The General Agricultural Workers Union (GAWU) is urging the government to ensure there is enough fertilizer for the country’s next major planting season. They further want the government to put in place adequate measures to prevent the smuggling of the product.
The agricultural sector has been plagued with a number of challenges in the past years, prominent amongst them is the issue of fertilizer. According to the Planting for Food and Jobs Secretariat, of the Ministry of Food and Agriculture, Ghana lost a whopping GHS120 million to unaccounted for fertilizer, diversion of coupons and fertilizer smuggling in the 2017 and 2018 planting seasons. Subsequently, there were reported shortages of fertilizer nationwide.
The Chamber of Agribusiness Ghana has warned of an imminent increase in food prices in the country due to rising prices of fertilizer worldwide.
According to the chamber, rising prices of fertilizers is causing shortages worldwide and is likely to impact the production of food in the country, especially as Ghana is a net importer of fertilizer.
In a statement, the chamber said prices of cereals and grains are expected to increase significantly from the first quarter of 2022
Another sector of the country’s agricultural sector that has gone through major challenges is the poultry industry. The Greater Accra Poultry Farmers Association in July this year warned the industry risked collapsing due to a shortage of maize that was needed to prepare feed for the birds.
This was followed by an outbreak of bird flu which resulted in the killing of over ten thousand birds.
In an interview with Citi Business News, General Secretary of the General Agricultural Workers Union, Edward Kareweh said the government must do all it can to avoid a repetition of these challenges.

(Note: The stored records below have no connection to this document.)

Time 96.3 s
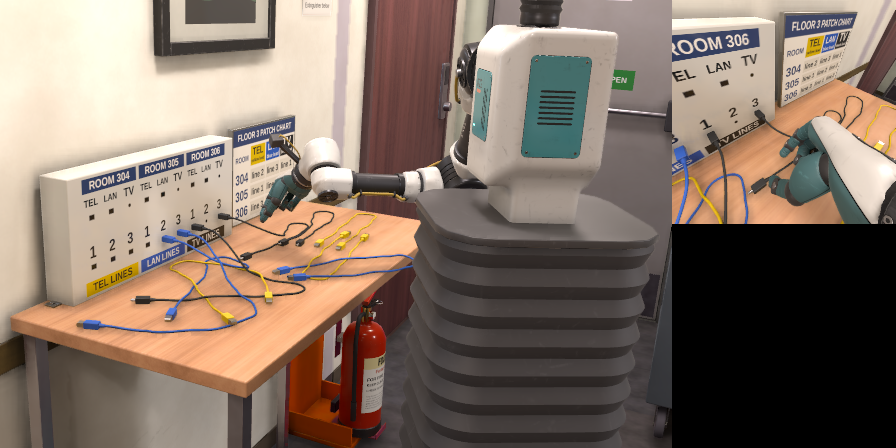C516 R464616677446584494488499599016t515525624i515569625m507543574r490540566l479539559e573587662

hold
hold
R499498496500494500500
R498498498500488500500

“Government will have to make the resources available and pay for the needed fertilizer before the next major planting season. The next thing has to do with fertilizer smuggling. Industry reports indicated that in 2021 so much fertilizer had been smuggled out and they were attributing it to new ways of smuggling where donkeys were carrying these fertilizers across the borders of the country and I think that this is very serious in the sense that we cannot use the hard-earned taxes to import fertilizer, subsidize it and then allow it to be smuggled out, that alone is sabotaging agriculture in this country”.
On what to do to improve the celebration of the day itself, Edward Kareweh said the process in which the best farmers are chosen should be more transparent.
” There have been challenges regarding the selection of awardees and then also there are instances where farmers have returned the awards to their awards because they believe that those awards were not appropriate and they do not need them and there have also been complaints that people who have had awards do not deserve them, so the whole process should be made more transparent and they should also factor in the actual needs of the farmers”.
The theme for this year’s celebrations is Planting for Food and Jobs – Consolidating Food Systems in Ghana.